Впереди виднелась корма парохода «Пушкин». Наверное, вся команда «Пушкина» была в это время там, под большим красным флагом. Флаг этот как бы плыл по ветру, переливался, трепетал, а то его разглаживало вдруг, точно туго натянутый парус. И чётко вырисовывались на алом нашем флаге золотые серп и молот.

Отец и Гегалашвили стояли обнявшись. А рядом я видел матросов, которые сшибались друг с дружкой, совсем как мы на переменках. Взрослые люди — обросшие, всклокоченные — трясли друг друга за плечи. Один из матросов, совсем пожилой — ну, как мой отец, не моложе, — всё подбрасывал вверх свою фуражку и громко кричал:

— Ура-а!

У отца были мокрые щёки и лоб. Пот стекал струйкой от виска через всё лицо. Глаза блестели, и он показался мне молодым, как никогда.
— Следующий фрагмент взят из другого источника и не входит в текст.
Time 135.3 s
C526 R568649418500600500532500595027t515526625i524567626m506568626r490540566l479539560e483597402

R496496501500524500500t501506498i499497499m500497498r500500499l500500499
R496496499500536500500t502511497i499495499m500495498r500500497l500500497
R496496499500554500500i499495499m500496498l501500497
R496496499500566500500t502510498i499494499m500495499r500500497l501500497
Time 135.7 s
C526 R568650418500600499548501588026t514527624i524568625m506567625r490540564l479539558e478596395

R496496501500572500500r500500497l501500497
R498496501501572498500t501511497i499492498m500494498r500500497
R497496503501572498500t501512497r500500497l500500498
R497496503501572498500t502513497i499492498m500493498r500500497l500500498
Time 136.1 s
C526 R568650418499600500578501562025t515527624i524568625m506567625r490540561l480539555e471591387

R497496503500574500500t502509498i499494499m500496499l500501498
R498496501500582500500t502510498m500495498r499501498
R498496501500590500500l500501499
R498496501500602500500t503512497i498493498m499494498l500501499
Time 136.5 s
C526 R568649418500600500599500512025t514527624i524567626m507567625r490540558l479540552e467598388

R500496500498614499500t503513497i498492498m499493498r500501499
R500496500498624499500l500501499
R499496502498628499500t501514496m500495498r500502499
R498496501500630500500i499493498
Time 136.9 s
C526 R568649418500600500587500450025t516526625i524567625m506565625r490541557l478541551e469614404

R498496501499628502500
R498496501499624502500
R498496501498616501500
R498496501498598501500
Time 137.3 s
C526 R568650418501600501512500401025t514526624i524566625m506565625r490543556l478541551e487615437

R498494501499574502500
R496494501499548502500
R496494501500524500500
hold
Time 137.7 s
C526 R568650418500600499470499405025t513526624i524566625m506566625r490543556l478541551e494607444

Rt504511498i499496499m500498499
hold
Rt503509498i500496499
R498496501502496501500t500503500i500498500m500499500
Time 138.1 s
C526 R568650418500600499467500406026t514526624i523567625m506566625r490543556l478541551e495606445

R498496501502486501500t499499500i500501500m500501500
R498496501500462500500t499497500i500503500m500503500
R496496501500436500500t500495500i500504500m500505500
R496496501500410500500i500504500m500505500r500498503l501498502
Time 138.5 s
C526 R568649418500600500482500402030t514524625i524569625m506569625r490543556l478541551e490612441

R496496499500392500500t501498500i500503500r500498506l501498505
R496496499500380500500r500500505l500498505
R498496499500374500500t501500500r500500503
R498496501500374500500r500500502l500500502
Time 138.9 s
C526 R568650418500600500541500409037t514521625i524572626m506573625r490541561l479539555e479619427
Отец увидел меня, и сразу же брови его соединились на переносице.

— Где ты был?

— Спал.

— Где?

— На носу.

— Мы обыскали весь корабль. О каком носе ты говоришь?

— Я был в салоне на носу «Диспашора», за занавеской на парусе.

— Вот уж этого никто не мог предположить, — сказал отец. — Хорош сынок! А ведь я предупреждал тебя, что в море с человека спрашивают больше, чем на суше. Предупреждал?

— Да, папа. И ты ещё говорил мне, что в спасательной экспедиции спрашивают больше, чем на море.

— Хорошо хоть, что ты помнишь, что тебе говорили. И счастье твоё, что сейчас и сердиться-то нельзя. Радость: «Карелия» спасена. Только что стащили «Карелию». Ты видишь — вот она качается на волнах. Качается!

— Вижу!

— Как жаль, что ты проспал. За всю свою жизнь я не был в такой морской упряжке. Маленький «Диспашор» и большой «Пушкин». Мы привязались стальными тросами к «Карелии», Гегалашвили был на мостике, я на лебёдке. Машины работали на полную мощность. Но камни ещё цеплялись за «Карелию». Тросы не выдерживали — лопались. А с «Лавалета» семафорили флажками: «Соглашайтесь на открытый лист, пока мы не ушли».

— И согласились? — спросил я.

— Что ты! На «Карелии» об этом никто и не думал, хотя почти все отсеки корабля ещё заливало водой. На днище ведь разошлись швы, оттого что корабль тянули по камням. Но мы снова закрепили трос и снова тянули. Пока, наконец, «Карелия» не покачнулась и не начала медленно сползать с камней в море. Сначала чуть заметно. А потом быстрее, ещё быстрее. И вот она на чистой воде.

В это время раздался протяжный гудок:

— «Карелия»! — воскликнул отец. — Слышишь, подаёт голос. Тише.

Ту… ту… ту… ту… у… у!.. И снова: ту… ту…

Можно было подумать, что кто-то баловался, дёргая за ручку гудка. Но оказалось, что это не баловство, а звуковые сигналы.

— «Карелия» прощается с «Лавалетом», — сказал отец. — Слышишь, желает «Лавалету» счастливого пути.

Я вспомнил капитана пиратского корабля и сказал:

— Ему бы пожелать наскочить на камень.